Flow cytometric phenotyping of the staging bone marrow aspirate detected small B-cells with features most often associated with chronic lymphocytic leukemia/small lymphocytic lymphoma (CLL/SLL) (Figure 3). These features included small B-cells coexpressing moderate intensity CD19, dim CD20, dim CD5, dim CD11c, dim CD23, and no definitive surface light chain expression. These B-cells did not express CD3, CD10, or FMC-7. Morphologically, there were multiple small aggregates in the core and clot sections composed of B-cells staining for CD5 without CD3, CD10, or CyclinD1 (BCL-1).

Figure 3: Flow cytometry on the bone marrow. (a) The following images come from the region gated as “lymphocytes”. (b, c) The B-cells are small in size by forward light scatter and express moderate intensity CD19 and dim intensity CD20, a feature typical of chronic lymphocytic lymphoma/small lymphocytic lymphoma (CLL/SLL). This differs from the large size and intensity of these antigens in the mantle cell lymphoma of the lymph node. (d, e) The small B-cells stain for CD5 but are negative for CD3. The cells expressing bright CD3 are the T-cells. (f) A region color coded with orange represents the B-cells coexpressing CD5. (g, h) These cells do not express CD10 and the surface light chain expression is negative or equivocal.
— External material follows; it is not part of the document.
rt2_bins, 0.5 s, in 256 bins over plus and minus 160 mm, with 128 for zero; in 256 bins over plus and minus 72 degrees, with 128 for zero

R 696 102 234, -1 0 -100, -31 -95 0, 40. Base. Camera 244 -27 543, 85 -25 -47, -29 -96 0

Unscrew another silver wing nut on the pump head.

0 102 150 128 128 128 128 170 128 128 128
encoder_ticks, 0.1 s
Microdissection of the lymph node into MCL and SLL components based on an H&E stain was performed in order to perform additional FISH testing for IgH/CCND1 and B- and T-cell gene rearrangement studies. B-cell gene rearrangements for 3 framework regions of the heavy chain (FR-JH), VK-JK, and VK-KDE light chain and T-cell rearrangements for VB-JB1-DB1, VB-JB2, V1-8-J1.3–2.3, V9-J1.3–2.3, and V10-J1.3–2.3 were performed using polymerase chain reaction (PCR). The same molecular studies were performed on the aspirate clot section of the bone marrow (Tables 1 and 2).
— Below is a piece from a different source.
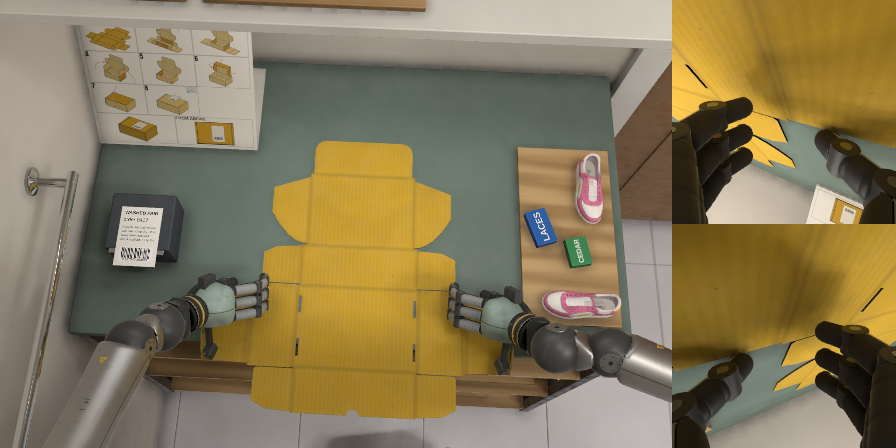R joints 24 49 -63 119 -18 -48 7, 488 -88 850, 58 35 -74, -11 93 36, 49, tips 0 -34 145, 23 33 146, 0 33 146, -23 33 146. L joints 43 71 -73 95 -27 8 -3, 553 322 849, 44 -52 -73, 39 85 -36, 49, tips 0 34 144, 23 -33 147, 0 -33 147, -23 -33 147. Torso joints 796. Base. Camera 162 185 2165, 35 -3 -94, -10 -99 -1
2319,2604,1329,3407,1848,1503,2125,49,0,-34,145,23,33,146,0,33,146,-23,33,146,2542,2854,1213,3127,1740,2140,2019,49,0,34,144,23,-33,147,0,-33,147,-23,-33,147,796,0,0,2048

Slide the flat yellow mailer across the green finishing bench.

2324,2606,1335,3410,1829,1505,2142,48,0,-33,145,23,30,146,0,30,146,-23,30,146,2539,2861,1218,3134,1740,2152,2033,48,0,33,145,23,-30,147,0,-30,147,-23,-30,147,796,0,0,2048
Table 1: Comparison of clonal peaks for B-cell gene rearrangements from the bone marrow aspirate clot (SLL) and lymph node (MCL) detected by polymerase chain reaction (PCR).
Table 2: Comparison of clonal peaks for T-cell gene rearrangements from the bone marrow aspirate clot (SLL) and lymph node (MCL) detected by polymerase chain reaction (PCR).

B-cell gene rearrangement studies on the bone marrow aspirate clot (SLL only) revealed the following prominent peaks: 2 peaks for FR2-JH, 2 peaks for FR3-JH, 2 peaks for DH-JH, 1 peak for DH7-JH, 2 peaks for VK-JK, and 1 peak for VK-KDE. All of these clonal peaks were also seen in the MCL component of the lymph node. There was an additional prominent peak for FR1-JH, 2 additional peaks for DH-JH, and 2 for VK-JK in the MCL component of the lymph node. T-cell gene rearrangements were detected in both the bone marrow aspirate clot and the MCL component of the lymph node. Two identical clonal peaks for VB-JB2-Db2 and one identical peak for VB-JB1-Db1 were detected in the bone marrow aspirate and MCL component of the lymph node. Both the bone marrow aspirate clot and the MCL component of the lymph node showed additional, separate prominent peaks for other T-cell primer sets.

Fluorescence in situ hybridization (FISH) using dual-fusion probes confirmed the presence of the t(11;14)(q13;q32)–IgH/CCND1 translocation consistent with MCL in the lymph node. The bone marrow aspirate clot was negative.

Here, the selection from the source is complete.